Sure, some of this is the effect of independent filtering and multiple-testing correction, I won’t know if these are TP or FP, but manually checking some it seemed e.g. that genes with 0-counts in clone2, but showing expression (as well as 'expected dynamics' in expression differences) in clone1, were non-significant when ran together, but significant in clone1 when ran separately (not shown here).
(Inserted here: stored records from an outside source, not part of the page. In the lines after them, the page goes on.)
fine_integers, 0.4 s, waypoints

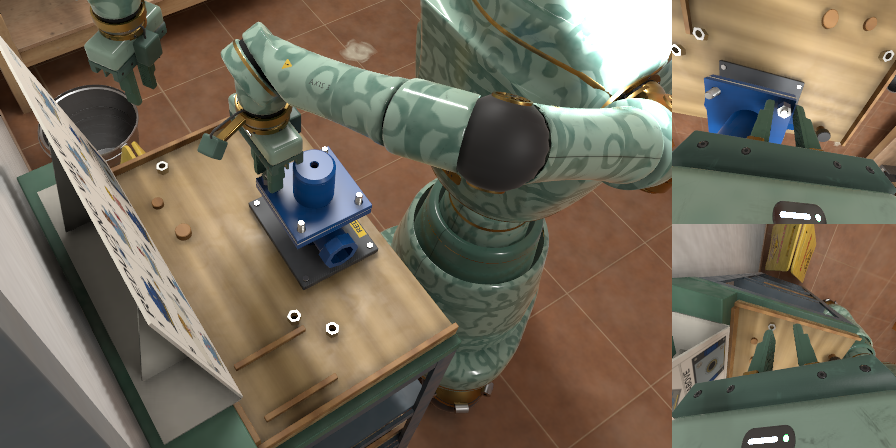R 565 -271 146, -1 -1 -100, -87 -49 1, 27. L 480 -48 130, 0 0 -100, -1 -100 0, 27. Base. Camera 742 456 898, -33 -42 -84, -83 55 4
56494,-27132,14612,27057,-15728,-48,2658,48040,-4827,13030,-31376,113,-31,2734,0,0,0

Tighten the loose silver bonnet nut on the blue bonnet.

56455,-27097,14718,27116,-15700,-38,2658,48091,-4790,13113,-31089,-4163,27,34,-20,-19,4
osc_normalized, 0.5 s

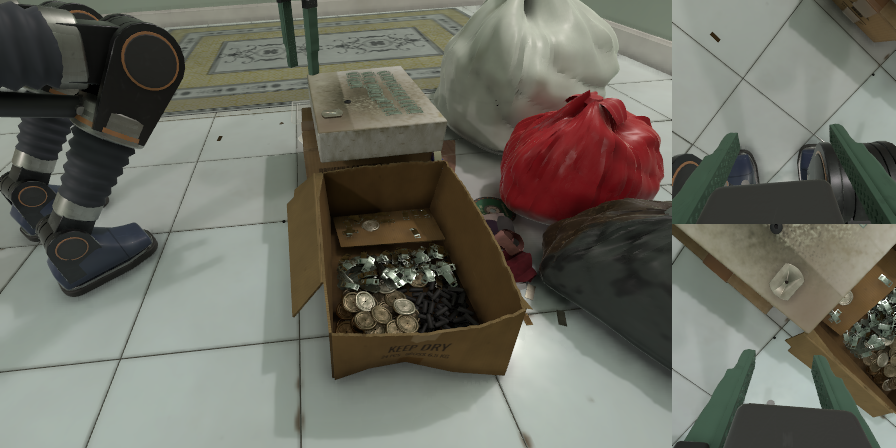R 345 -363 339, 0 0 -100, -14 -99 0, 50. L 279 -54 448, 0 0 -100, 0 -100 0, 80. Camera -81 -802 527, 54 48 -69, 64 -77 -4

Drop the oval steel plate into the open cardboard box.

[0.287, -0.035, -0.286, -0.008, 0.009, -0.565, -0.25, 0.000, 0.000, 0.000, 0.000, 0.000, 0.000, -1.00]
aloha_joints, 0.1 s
Indeed, I am not talking of huge LFC’s (and not trying to massage relevant p-values), but those genes were biologically interesting and potentially something to look into further down the line through separate means, which might otherwise be missed with a general p-value filter and I don't think it is feasible to go through all of these manually….but does make me question what else could I be missing by having a non-ideal approach with analysis setup.
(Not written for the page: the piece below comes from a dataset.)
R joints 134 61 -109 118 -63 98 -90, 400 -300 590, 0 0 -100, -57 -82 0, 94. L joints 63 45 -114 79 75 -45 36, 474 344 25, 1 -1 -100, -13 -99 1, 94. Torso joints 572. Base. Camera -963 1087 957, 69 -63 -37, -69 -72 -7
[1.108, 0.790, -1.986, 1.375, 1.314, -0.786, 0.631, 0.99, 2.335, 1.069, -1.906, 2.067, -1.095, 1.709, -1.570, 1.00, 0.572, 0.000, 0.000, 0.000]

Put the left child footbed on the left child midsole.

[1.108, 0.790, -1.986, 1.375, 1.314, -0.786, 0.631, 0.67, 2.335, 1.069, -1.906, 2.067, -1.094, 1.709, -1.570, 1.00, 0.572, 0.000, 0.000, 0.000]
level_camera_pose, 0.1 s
> clone1_stage2_vs_stage1 <- results(dds, contrast=c("clone_condition", "clone1_stage2", "clone1_stage1")) > clone2_stage2_vs_stage1 <- results(dds, contrast=c("clone_condition", "clone2_stage2", "clone2_stage1")) > clone1_stage2_vs_stage1_sep <- results(clone1_dds, contrast=c("clone_condition", "clone1_stage2", "clone1_stage1")) > clone2_stage2_vs_stage1_sep <- results(clone2_dds, contrast=c("clone_condition", "clone2_stage2", "clone2_stage1")) ### These first two are for when both clones are used in data normalization by DESeq2 > summary(clone1_stage2_vs_stage1) out of 24656 with nonzero total read count adjusted p-value < 0.1 LFC > 0 (up) : 4318, 18% LFC < 0 (down) : 3786, 15% outliers  : 0, 0% low counts  : 4781, 19% (mean count < 3)  see 'cooksCutoff' argument of ?results  see 'independentFiltering' argument of ?results > summary(clone2_stage2_vs_stage1) out of 24656 with nonzero total read count adjusted p-value < 0.1 LFC > 0 (up) : 5243, 21% LFC < 0 (down) : 4562, 19% outliers  : 0, 0% low counts  : 4781, 19% (mean count < 3)  see 'cooksCutoff' argument of ?results  see 'independentFiltering' argument of ?results ## These second two are when clones are split from the start and DESeq2 does not 'share' information across clones > summary(clone1_stage2_vs_stage1_sep) out of 23616 with nonzero total read count adjusted p-value < 0.1 LFC > 0 (up) : 3735, 16% LFC < 0 (down) : 3086, 13% outliers  : 0, 0% low counts  : 4568, 19% (mean count < 2)  see 'cooksCutoff' argument of ?results  see 'independentFiltering' argument of ?results > summary(clone2_stage2_vs_stage1_sep) out of 24228 with nonzero total read count adjusted p-value < 0.1 LFC > 0 (up) : 5811, 24% LFC < 0 (down) : 4793, 20% outliers  : 0, 0% low counts  : 3755, 15% (mean count < 2)  see 'cooksCutoff' argument of ?results  see 'independentFiltering' argument of ?results
I don't know enough to think of any useful plots or metrics to help me decide, I did plot the dispersion plots, but I am not sure if I am overestimating the dispersion when running them together resulting in less TPs?
I keep arguing with myself over this, which is leading nowhere, please help.